Our simulations were done with 128 BS antennas and 8 or 25 UTs. The channel matrix is modeled with independent and identically distributed (i.i.d.) random variable with zero mean and unit variance and we used a 64 QAM constellation for the symbols with an average transmitted power of 1.

Before, looking at the simulation results, we can predict some behaviors of these algorithms. Firstly, since the GS and the RGMIU are both solving the ZF problem, we can guess that with enough iterations, the GS algorithm will reach the same performances as the RGMIU method. Also, as mentioned in [19], the OCD algorithm has near MMSE performances without having access to the value of  $\sigma^2$ . That being said, we should expect the OCD to have the smallest SER after a certain number of iterations. Fig. 1 shows the SER for the four algorithms with the GS and OCD having 2 and 3 iterations respectively for 8 and 25 UTs. As expected, for 8 UTs, it takes at least two iterations for the GS algorithm to reach the same performances as the RGMIU algorithm. It also takes three iterations for the OCD method to get the same results as RGMIU and GS. The reason why OCD does not outperform the other algorithms is because the channel matrix **H** is not correlated. That way, the diversity at the BS is maximized and the system of equations is easy to solve with a good accuracy. Our goal was simply to get a good idea on how these algorithms perform relatively to one another. On the other hand, the order 3 NSE algorithm never reaches the performances of the exact matrix inversion and has a catastrophic SER with 25 UTs.

Of particular interest is the fact that for 25 UTs, OCD and GS need more iterations to reach the performances of the RGMIU. In Fig. 1b, OCD and GS do not reach the SER of RGMIU with three iterations. In general, the number of iterations for implicit methods will depend on the ratio of the number of BS antennas over the number of UTs which is a disadvantage because the complexity of the algorithm is hard to predict. In contrast, the



Fig. 1 SER versus SNR of the GS, NSE, OCD and RGMIU with a) two iterations and b) three iterations for GS and OCD.

complexity of the RGMIU can be known in advance because it takes as many iterations as the number of UTs minus one to inverse the Gram matrix. Also, the results of the RGMIU will always be accurate because its output is the exact Gram matrix inverse. On the other hand, the order 3 NSE will be accurate only when the ratio of the number BS antennas over the number UTs is high.

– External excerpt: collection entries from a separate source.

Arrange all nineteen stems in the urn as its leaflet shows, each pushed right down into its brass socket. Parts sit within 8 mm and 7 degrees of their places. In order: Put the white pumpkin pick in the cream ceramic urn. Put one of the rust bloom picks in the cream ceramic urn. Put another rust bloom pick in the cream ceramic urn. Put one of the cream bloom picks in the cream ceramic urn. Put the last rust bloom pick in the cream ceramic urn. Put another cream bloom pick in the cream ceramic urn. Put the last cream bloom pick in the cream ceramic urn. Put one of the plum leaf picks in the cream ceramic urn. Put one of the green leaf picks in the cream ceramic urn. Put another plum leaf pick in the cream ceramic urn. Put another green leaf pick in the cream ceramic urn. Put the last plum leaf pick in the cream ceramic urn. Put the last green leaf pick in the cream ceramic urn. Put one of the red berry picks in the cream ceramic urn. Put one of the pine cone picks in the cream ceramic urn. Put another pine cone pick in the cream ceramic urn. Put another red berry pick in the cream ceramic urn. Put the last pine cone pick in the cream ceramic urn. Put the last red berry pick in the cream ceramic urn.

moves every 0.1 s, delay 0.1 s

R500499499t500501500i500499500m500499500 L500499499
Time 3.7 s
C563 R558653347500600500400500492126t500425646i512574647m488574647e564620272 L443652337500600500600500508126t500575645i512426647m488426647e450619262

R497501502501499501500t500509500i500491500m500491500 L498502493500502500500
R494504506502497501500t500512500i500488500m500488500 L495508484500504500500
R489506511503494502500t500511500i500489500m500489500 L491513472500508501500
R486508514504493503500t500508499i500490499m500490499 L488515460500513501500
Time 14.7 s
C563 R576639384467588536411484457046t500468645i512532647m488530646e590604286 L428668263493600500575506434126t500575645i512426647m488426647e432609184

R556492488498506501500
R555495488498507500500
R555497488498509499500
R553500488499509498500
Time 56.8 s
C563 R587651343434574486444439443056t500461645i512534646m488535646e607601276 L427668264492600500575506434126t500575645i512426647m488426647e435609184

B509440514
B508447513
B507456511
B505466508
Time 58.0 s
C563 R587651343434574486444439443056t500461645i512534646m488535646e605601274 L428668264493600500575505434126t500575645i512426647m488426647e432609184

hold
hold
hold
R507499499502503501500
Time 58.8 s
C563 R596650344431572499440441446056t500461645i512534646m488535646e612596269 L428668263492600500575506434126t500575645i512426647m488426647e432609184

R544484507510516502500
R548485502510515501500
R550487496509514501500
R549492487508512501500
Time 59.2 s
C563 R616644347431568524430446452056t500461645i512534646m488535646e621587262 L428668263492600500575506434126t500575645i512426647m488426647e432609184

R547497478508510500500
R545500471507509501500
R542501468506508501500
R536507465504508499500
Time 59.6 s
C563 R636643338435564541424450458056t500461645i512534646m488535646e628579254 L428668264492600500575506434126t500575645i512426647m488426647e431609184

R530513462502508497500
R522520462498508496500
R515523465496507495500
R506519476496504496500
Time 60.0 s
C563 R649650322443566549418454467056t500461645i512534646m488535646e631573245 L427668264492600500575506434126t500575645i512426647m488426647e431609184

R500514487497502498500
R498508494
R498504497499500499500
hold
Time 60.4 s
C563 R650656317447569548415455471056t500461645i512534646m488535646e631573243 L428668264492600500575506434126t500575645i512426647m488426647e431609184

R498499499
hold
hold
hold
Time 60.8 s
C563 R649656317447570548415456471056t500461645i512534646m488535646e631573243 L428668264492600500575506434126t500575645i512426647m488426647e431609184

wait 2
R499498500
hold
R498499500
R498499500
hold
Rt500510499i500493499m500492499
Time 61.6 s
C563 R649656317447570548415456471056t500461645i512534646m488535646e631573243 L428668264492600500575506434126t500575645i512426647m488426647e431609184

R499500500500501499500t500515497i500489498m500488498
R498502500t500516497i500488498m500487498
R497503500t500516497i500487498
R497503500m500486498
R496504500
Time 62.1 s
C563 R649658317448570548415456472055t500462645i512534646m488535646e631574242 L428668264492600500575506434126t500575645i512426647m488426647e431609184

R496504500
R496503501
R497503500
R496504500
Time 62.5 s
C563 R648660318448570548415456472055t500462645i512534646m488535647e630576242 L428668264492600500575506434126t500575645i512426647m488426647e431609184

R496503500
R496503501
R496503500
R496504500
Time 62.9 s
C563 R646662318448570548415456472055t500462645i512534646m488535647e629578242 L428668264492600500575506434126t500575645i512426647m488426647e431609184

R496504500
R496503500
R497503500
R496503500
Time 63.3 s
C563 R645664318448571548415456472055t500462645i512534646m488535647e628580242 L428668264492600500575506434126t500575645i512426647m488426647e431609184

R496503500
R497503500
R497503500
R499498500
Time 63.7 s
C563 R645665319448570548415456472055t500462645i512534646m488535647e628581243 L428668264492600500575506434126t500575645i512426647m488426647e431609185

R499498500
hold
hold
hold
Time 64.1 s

In the end, all the presented techniques solve for the ZF detector. Some methods approximate the Gram matrix inverse and others implicitly solve the system of equations. The results tend to show that approximation methods may not solve the ZF problem with good accuracy and that implicit iterative methods performances can vary depending on the number of iterations applied in the process. The over all goal here is to show that direct matrix inversion should be chosen to obtain the best trade-off in terms of performances, complexity and reliability.

From another point of view, the implementation trade-off between algorithms is mainly about the results in terms of throughput versus resource consumption. A computational intensive algorithm can be implemented with low resources consumption but the throughput results will generally be very low. The opposite can also be true. In fact, it is shown in [19] that the RGMIU method is in the midfield in terms of computational complexity, being below the NSE technique and above the GS algorithm.

In this sense, RGMIU is partly chosen for its low interiteration dependencies which generally reduce resource consumption regarding the algorithm complexity. In [8], implementations of the CG and the GS can only achieve the throughput of 20 Mb/s and 48 Mb/s respectively as opposed to the Neumann series expansion technique that can reach a theoretical throughput of 621 Mb/s. In all these three algorithms, the preprocessing steps corresponding to compute the Gram matrix is part of the implementation. This shows that the bottleneck of the design in terms of throughput is the core algorithm itself and not the preprocessing steps. On the other hand, the resource consumption on the chosen FPGA for the NSE implementation uses 34% of LUTs, 19% of FFs and 28% of DSP48Es as opposed to the two other methods that barely use above 5% of each of these hardware components.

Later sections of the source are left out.